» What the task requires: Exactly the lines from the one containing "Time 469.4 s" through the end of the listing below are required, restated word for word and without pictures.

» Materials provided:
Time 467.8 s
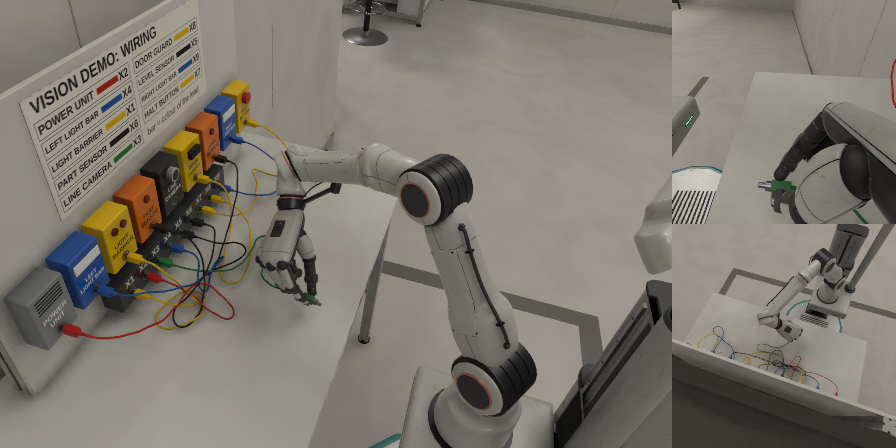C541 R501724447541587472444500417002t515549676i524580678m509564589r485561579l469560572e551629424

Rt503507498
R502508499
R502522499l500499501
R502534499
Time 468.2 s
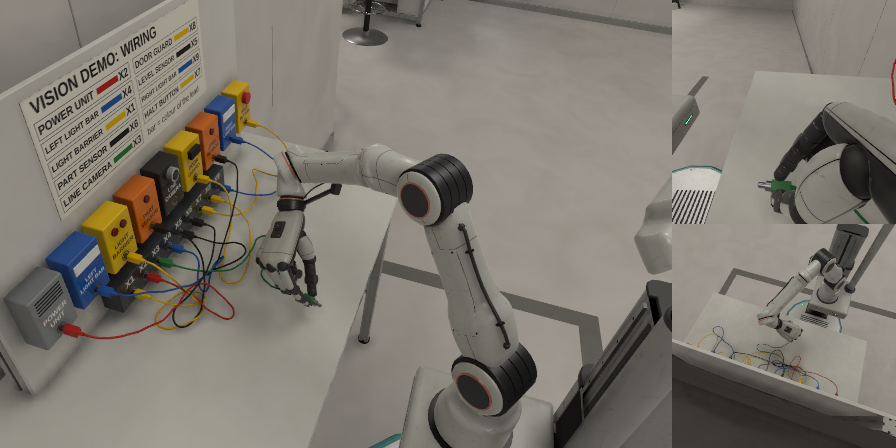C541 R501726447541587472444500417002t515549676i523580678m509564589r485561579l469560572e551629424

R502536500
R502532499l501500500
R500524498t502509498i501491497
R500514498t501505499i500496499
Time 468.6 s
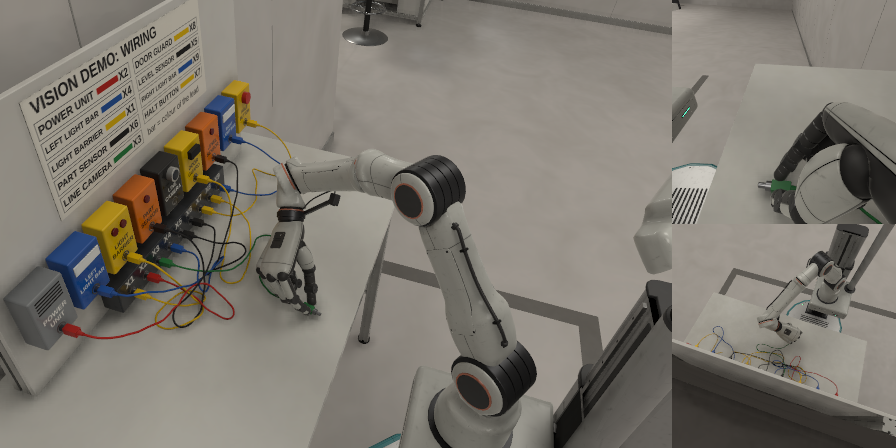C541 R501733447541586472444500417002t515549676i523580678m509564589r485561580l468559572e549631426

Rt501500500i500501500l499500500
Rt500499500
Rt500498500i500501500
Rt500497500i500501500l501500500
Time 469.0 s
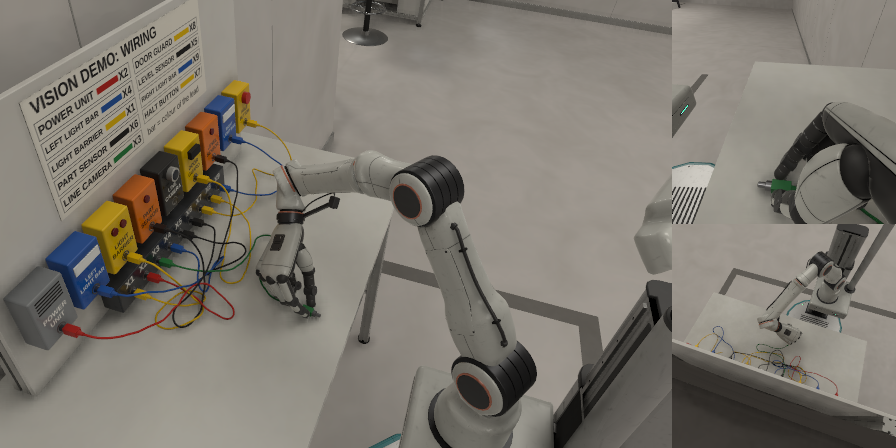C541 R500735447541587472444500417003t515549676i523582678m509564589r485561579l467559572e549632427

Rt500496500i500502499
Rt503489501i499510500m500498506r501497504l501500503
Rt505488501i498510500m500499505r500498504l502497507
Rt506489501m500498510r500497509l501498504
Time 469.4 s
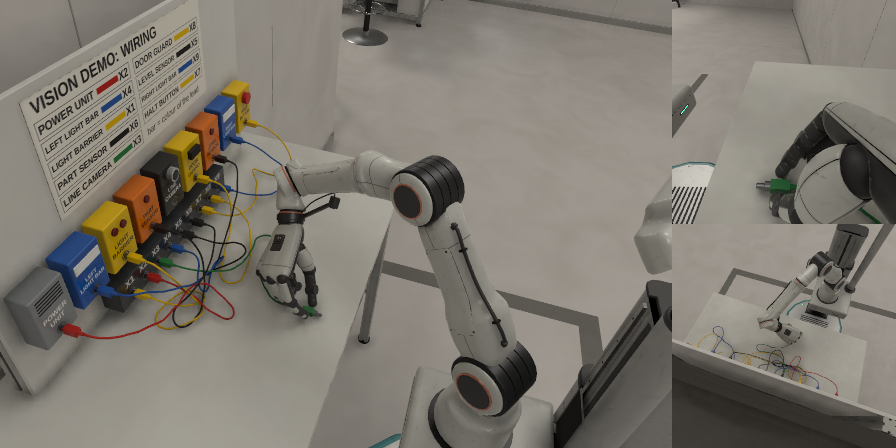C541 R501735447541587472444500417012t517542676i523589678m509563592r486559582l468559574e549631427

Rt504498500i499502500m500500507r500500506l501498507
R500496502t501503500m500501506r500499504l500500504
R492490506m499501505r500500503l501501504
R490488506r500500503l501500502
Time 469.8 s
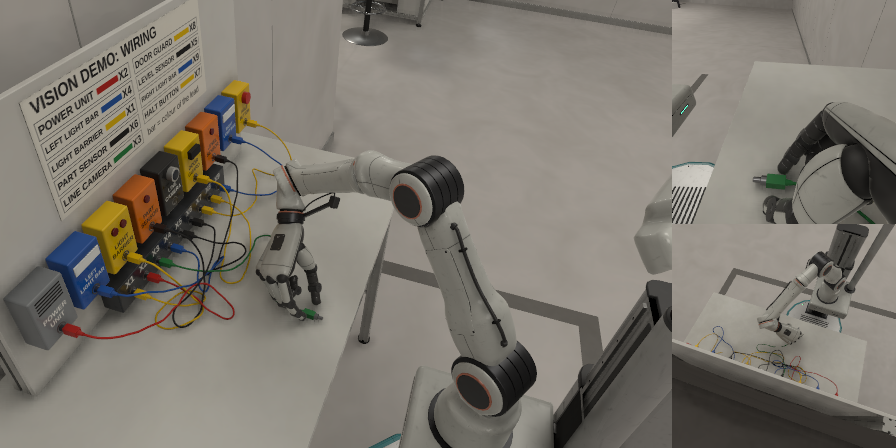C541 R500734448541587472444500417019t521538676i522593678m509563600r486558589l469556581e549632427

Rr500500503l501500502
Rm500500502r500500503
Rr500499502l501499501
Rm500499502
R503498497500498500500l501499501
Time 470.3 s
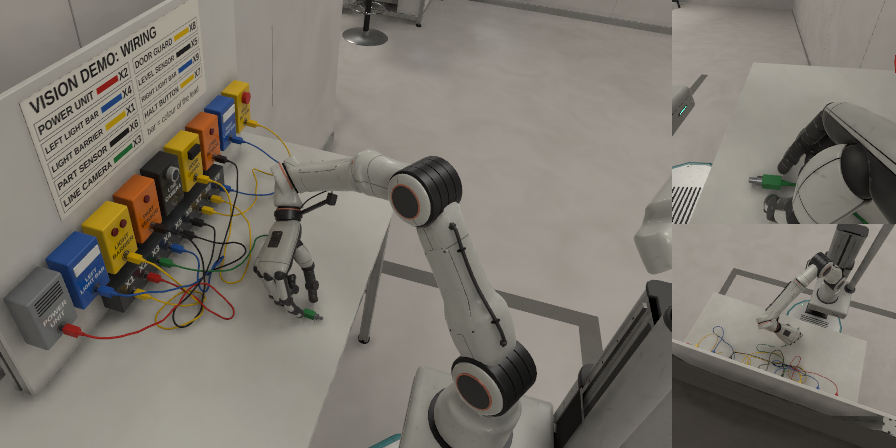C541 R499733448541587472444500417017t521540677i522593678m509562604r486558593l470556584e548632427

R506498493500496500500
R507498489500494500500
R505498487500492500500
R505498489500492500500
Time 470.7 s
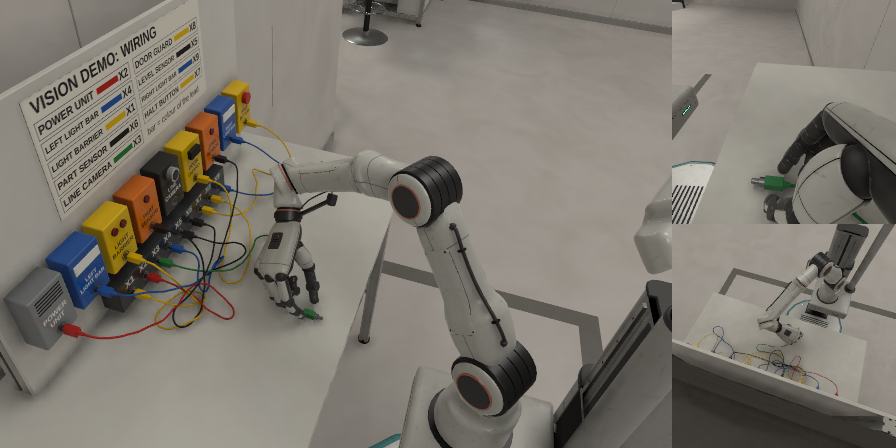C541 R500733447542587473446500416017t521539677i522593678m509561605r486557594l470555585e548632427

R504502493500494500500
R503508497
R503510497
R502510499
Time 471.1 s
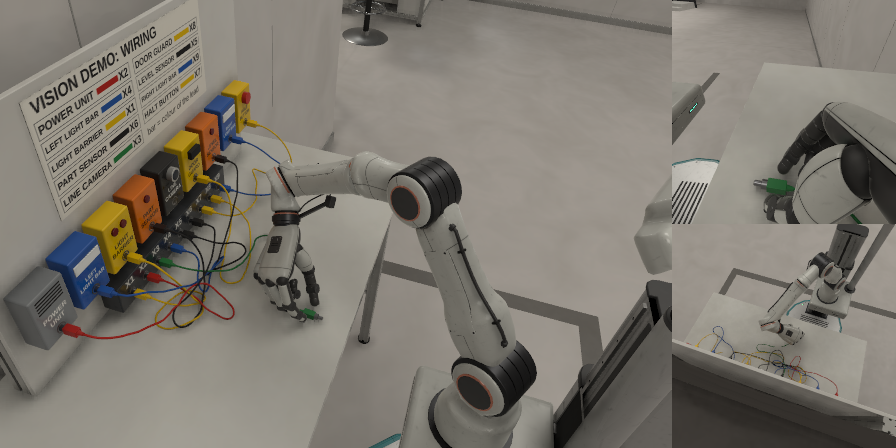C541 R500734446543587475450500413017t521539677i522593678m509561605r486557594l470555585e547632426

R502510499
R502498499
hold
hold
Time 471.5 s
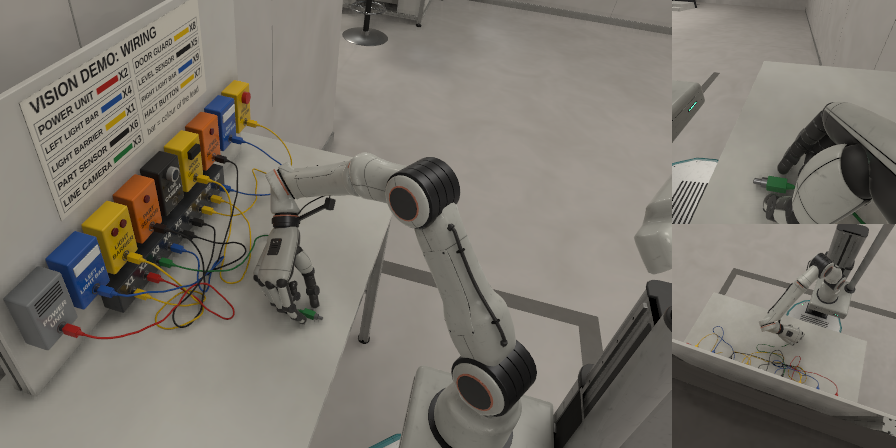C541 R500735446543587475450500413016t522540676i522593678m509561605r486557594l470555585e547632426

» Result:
Time 469.4 s
C541 R501735447541587472444500417012t517542676i523589678m509563592r486559582l468559574e549631427

Rt504498500i499502500m500500507r500500506l501498507
R500496502t501503500m500501506r500499504l500500504
R492490506m499501505r500500503l501501504
R490488506r500500503l501500502
Time 469.8 s
C541 R500734448541587472444500417019t521538676i522593678m509563600r486558589l469556581e549632427

Rr500500503l501500502
Rm500500502r500500503
Rr500499502l501499501
Rm500499502
R503498497500498500500l501499501
Time 470.3 s
C541 R499733448541587472444500417017t521540677i522593678m509562604r486558593l470556584e548632427

R506498493500496500500
R507498489500494500500
R505498487500492500500
R505498489500492500500
Time 470.7 s
C541 R500733447542587473446500416017t521539677i522593678m509561605r486557594l470555585e548632427

R504502493500494500500
R503508497
R503510497
R502510499
Time 471.1 s
C541 R500734446543587475450500413017t521539677i522593678m509561605r486557594l470555585e547632426

R502510499
R502498499
hold
hold
Time 471.5 s
C541 R500735446543587475450500413016t522540676i522593678m509561605r486557594l470555585e547632426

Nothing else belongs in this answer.